There was no one single format or arrangements, which all hospital formularies must follow. But the contents were arranged as recommended by the American Society of Health-System Pharmacist (ASHP). The prepared hospital formulary was submitted to the Medical Superintendent in loose-leaf form, for implementing in the hospital.

The prepared formulary was evaluated based on the following categories and compared with WHO model formulary 2002, WHO and National list of Essential Medicines 2003. The parameters evaluated were number of drugs, fixed dose combinations (FDCs), class wise distribution of drugs, number of brands, monograph content, drugs to be avoided or used with caution in pregnancy and drugs present in the WHO/National list of essential medicines but not included in the prepared hospital formulary. Products of Pharmacy Manufacturing wing (PMW) of Kasturba Hospital, Manipal were also categorized.


   Results Top


Since there were a large number of drugs included in the hospital formulary, considerable amount of variation was present with the drugs included in the Essential list of medicines to that of the formulary.

Number of drugs, fixed dose combinations (FDCs) and class-wise distribution:

WHO model formulary is the global publication, which gives the comprehensive information on all the 325 generic drugs contained in the WHO model list of essential medicines 2002. The National list of Essential Medicines 2003 consists of 354 formulations, including FDCs and vaccines. The prepared Hospital Formulary comprised of total 476 generic drugs excluding the combination products and vaccines. There were totally 18 FDCs in WHO Essential Medicine list and 13 in National list of Essential Medicines while the prepared hospital formulary consisted of 95 FDCs. The number of drugs in each category of the prepared hospital formulary was compared with the WHO and National list of essential Medicines 2003, shown in [Table - 2].

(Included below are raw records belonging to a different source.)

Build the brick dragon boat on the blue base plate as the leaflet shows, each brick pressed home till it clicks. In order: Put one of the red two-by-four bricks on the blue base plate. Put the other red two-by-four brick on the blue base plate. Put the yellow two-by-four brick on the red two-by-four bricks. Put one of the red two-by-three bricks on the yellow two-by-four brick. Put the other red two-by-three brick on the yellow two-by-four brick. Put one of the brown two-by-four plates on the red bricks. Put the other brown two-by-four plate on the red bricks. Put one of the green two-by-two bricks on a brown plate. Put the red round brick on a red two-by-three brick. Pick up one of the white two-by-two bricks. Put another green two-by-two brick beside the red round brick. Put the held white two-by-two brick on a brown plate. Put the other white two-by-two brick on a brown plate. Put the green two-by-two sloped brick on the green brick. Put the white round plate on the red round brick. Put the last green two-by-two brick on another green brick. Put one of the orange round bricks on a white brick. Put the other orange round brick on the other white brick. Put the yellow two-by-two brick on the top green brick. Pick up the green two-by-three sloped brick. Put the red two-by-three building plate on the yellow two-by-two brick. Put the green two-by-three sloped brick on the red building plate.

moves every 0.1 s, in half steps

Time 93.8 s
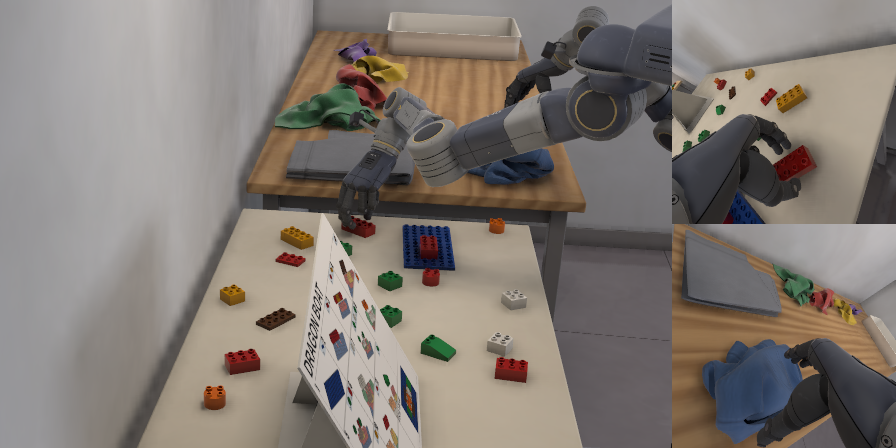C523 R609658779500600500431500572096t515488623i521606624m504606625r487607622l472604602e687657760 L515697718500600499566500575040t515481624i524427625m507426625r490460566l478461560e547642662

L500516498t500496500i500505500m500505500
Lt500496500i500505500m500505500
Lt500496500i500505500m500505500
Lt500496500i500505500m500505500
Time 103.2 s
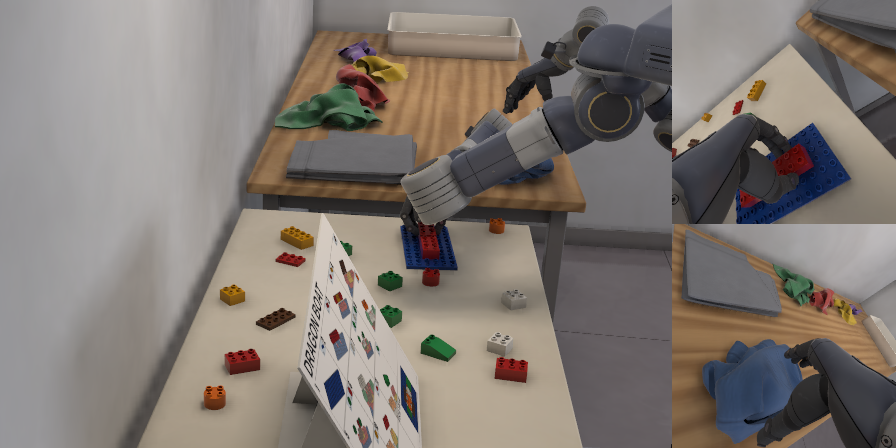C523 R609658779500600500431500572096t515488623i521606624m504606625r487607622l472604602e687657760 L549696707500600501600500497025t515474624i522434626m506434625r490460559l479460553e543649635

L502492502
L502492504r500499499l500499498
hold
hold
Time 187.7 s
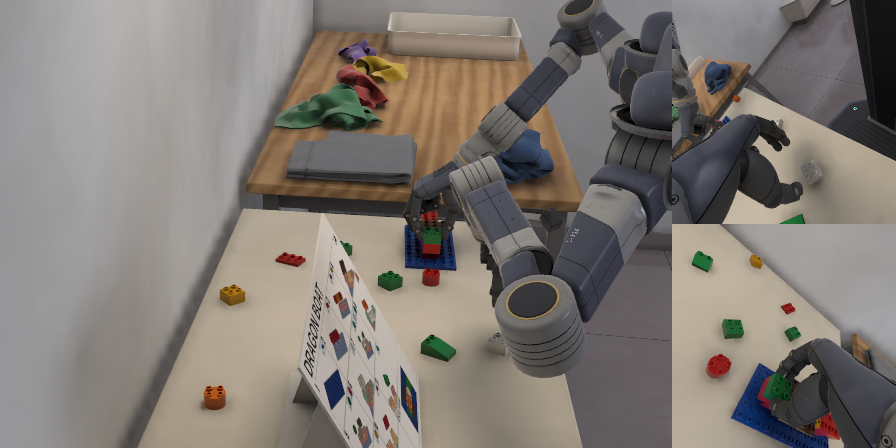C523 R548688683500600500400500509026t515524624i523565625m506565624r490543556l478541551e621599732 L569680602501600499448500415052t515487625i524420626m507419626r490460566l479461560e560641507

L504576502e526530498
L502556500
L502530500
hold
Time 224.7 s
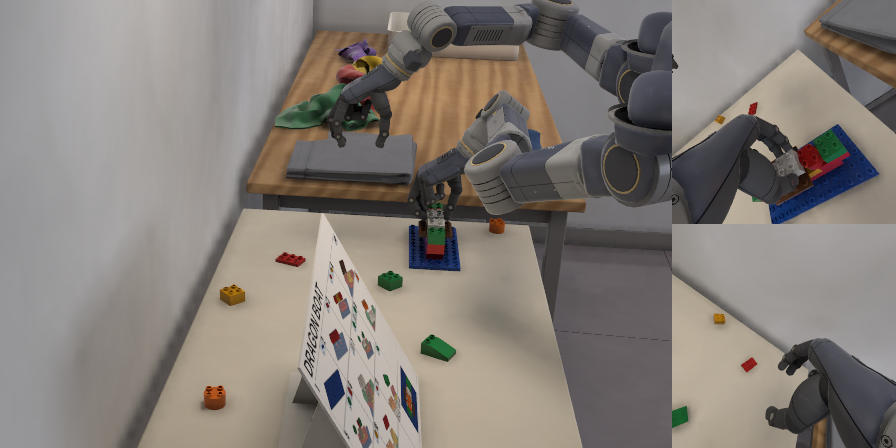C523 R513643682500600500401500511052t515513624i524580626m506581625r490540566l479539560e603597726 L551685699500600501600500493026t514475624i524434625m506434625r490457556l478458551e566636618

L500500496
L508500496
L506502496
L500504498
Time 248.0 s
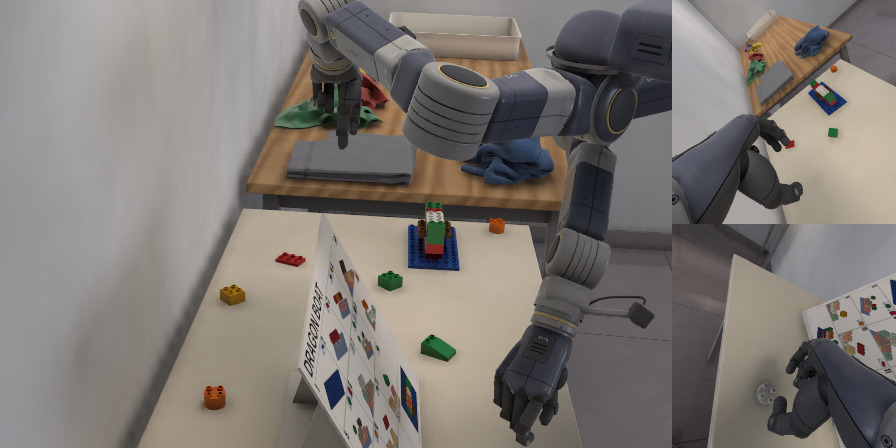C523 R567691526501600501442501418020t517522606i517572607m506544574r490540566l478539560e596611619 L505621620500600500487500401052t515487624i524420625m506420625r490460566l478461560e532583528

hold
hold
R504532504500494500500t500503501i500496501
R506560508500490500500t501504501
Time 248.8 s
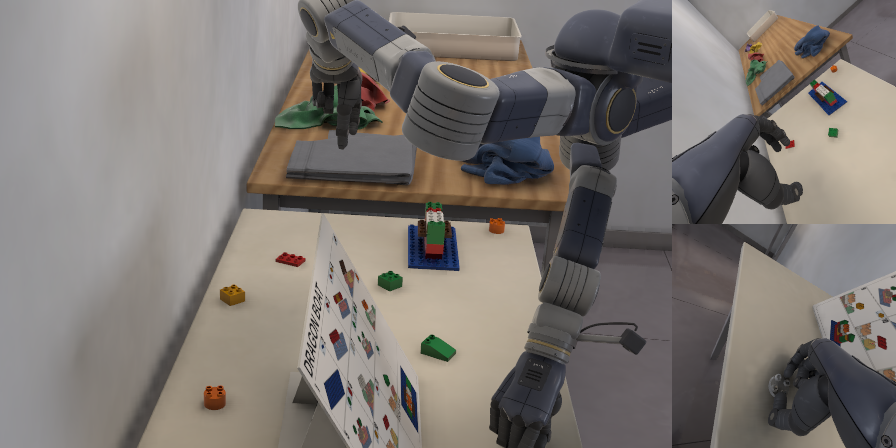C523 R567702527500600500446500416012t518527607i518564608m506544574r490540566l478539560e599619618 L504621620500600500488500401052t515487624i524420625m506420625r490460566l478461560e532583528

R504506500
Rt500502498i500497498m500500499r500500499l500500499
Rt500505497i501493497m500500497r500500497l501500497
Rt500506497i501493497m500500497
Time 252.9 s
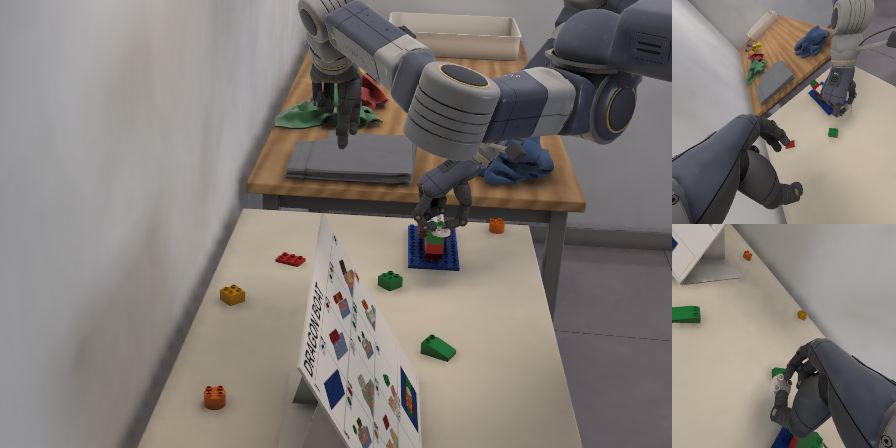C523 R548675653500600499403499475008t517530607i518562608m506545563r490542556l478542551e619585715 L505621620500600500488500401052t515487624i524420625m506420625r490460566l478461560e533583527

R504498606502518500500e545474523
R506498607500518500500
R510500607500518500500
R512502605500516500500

WHO model list of essential medicines 2003:

In the WHO model list the drugs under the gastrointestinal, cardiovascular, respiratory and central nervous systems were 12 (4%), 21 (7%), 6 (2%) and 24 (8%), respectively. Ninety two (29%) drugs were from antiinfective class. Drugs falling under endocrine system and obstetrics and gynecology were 10 (3%) each. Malignancy and immunosuppression, nutrition and blood category and musculoskeletal system, comprised of 22 (7%), 22 (7%) and 12 (4%) drugs, respectively. Eleven (3%), 22 (7%) and 19 (6%) preparations were used for eye disorders, skin, immunologicals and vaccines category respectively. Fourteen (4%) were under the anaesthetic, 12 (4%) were under the category of antidotes and 8 (3%) were diagnostic agents.

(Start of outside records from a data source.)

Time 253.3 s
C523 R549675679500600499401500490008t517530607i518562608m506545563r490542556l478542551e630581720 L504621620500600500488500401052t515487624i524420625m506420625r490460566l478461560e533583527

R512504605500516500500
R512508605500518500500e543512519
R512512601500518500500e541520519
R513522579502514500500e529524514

National list of essential medicines 2003:

In the national list of essential medicines, the drugs under the gastrointestinal, cardiovascular, respiratory and central nervous systems were 17 (5%), 30 (8%), 7(2%) and 22 (6%), respectively. Seventy two (20%) drugs were antiinfectives, 16 (5%) medicines were falling under endocrine system and 12 (3%) under obstetrics and gynecology. Malignancy and immunosuppression, nutrition and blood category consisted of 23 (6%) and 38 (11%) drugs, respectively. Musculoskeletal system, skin disorders, antidotes and diagnostic agents each comprised of 13 (4%) drugs respectively. Twenty (6%) were used for eye disorders and 30 (8%) were immunologicals, vaccines and anesthetics, respectively.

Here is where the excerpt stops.